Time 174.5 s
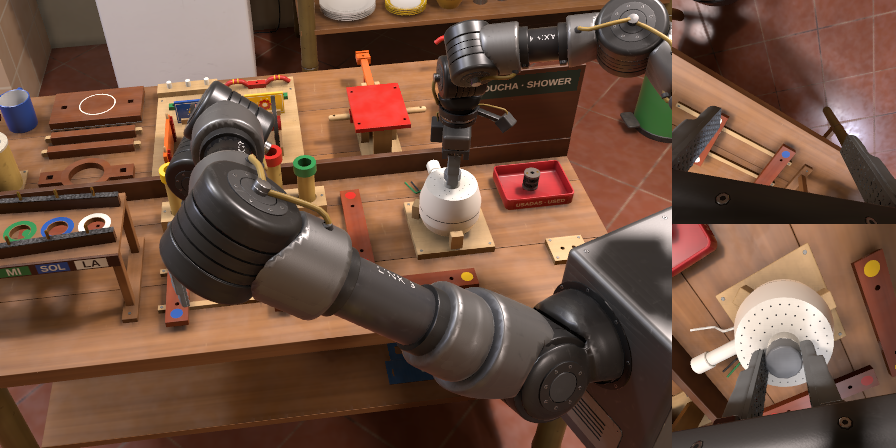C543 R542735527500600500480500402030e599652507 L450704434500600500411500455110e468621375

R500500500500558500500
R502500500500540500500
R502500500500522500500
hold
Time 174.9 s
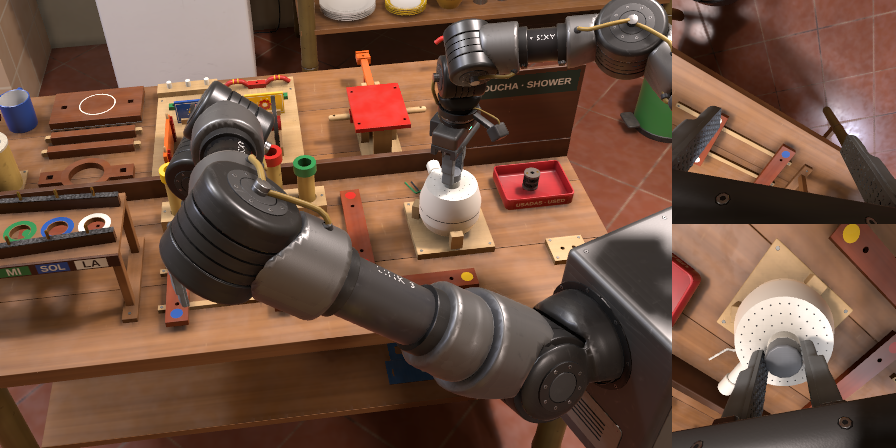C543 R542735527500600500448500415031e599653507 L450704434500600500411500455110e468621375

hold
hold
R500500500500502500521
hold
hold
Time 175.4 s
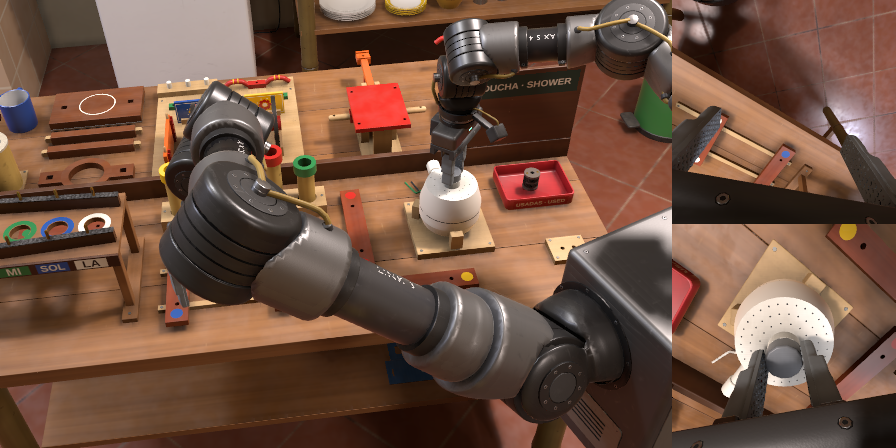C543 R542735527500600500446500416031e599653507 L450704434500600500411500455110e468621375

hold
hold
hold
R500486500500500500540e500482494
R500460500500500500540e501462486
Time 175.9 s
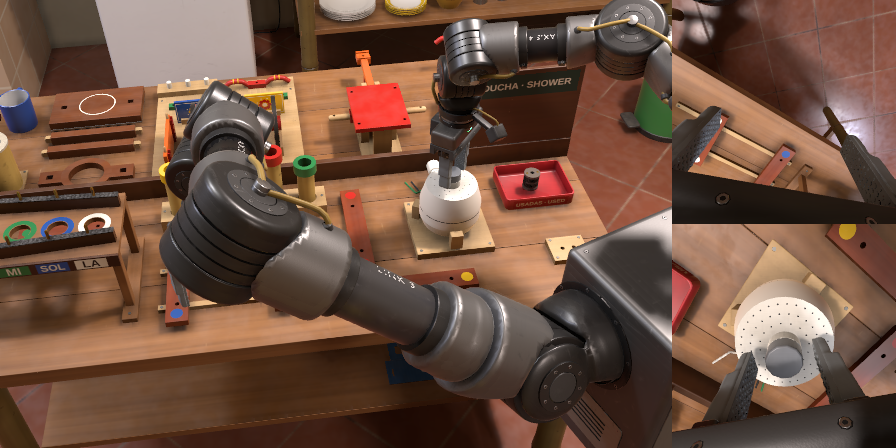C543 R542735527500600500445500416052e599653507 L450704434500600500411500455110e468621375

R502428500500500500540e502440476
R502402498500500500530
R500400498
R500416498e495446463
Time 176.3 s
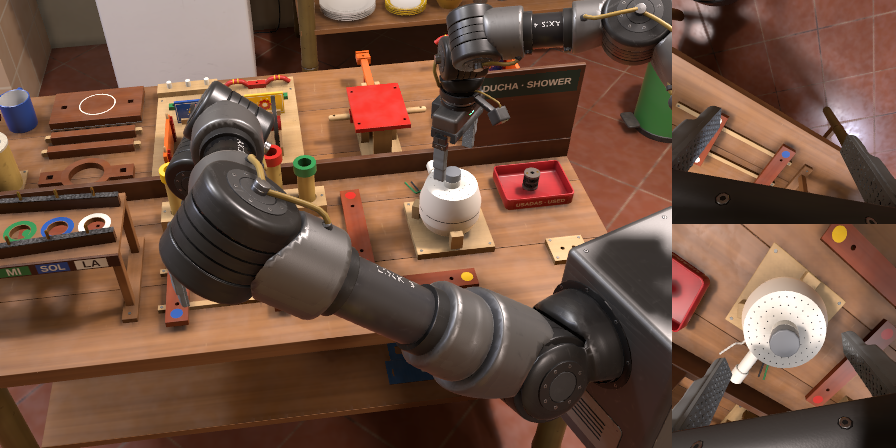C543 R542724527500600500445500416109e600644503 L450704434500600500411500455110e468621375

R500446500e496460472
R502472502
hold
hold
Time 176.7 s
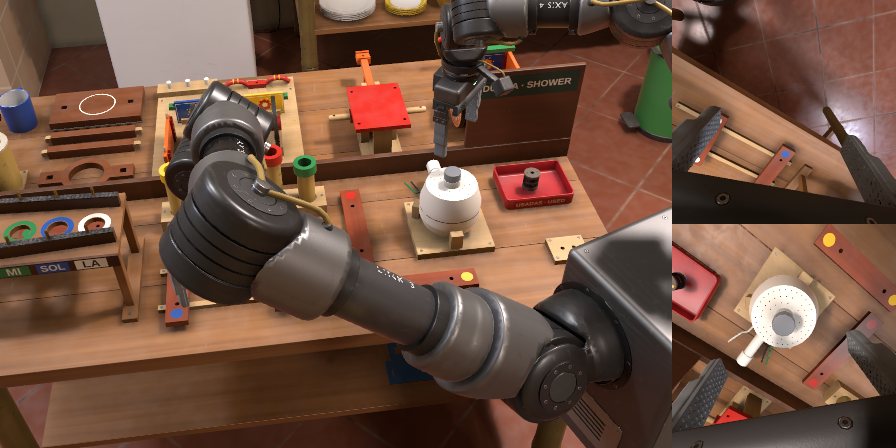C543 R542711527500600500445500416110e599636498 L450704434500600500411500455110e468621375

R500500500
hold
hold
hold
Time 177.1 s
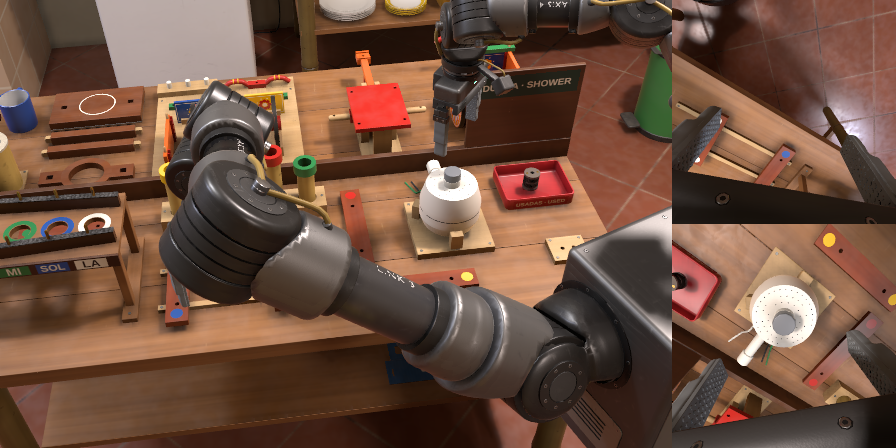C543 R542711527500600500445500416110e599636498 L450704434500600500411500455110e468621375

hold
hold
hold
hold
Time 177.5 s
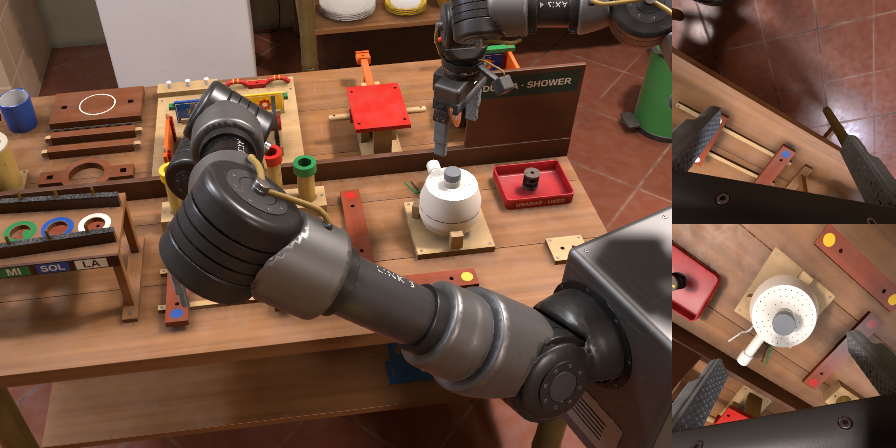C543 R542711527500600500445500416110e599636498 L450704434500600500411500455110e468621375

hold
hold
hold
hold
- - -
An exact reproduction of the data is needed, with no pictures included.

Time 174.5 s
C543 R542735527500600500480500402030e599652507 L450704434500600500411500455110e468621375

R500500500500558500500
R502500500500540500500
R502500500500522500500
hold
Time 174.9 s
C543 R542735527500600500448500415031e599653507 L450704434500600500411500455110e468621375

hold
hold
R500500500500502500521
hold
hold
Time 175.4 s
C543 R542735527500600500446500416031e599653507 L450704434500600500411500455110e468621375

hold
hold
hold
R500486500500500500540e500482494
R500460500500500500540e501462486
Time 175.9 s
C543 R542735527500600500445500416052e599653507 L450704434500600500411500455110e468621375

R502428500500500500540e502440476
R502402498500500500530
R500400498
R500416498e495446463
Time 176.3 s
C543 R542724527500600500445500416109e600644503 L450704434500600500411500455110e468621375

R500446500e496460472
R502472502
hold
hold
Time 176.7 s
C543 R542711527500600500445500416110e599636498 L450704434500600500411500455110e468621375

R500500500
hold
hold
hold
Time 177.1 s
C543 R542711527500600500445500416110e599636498 L450704434500600500411500455110e468621375

hold
hold
hold
hold
Time 177.5 s
C543 R542711527500600500445500416110e599636498 L450704434500600500411500455110e468621375

hold
hold
hold
hold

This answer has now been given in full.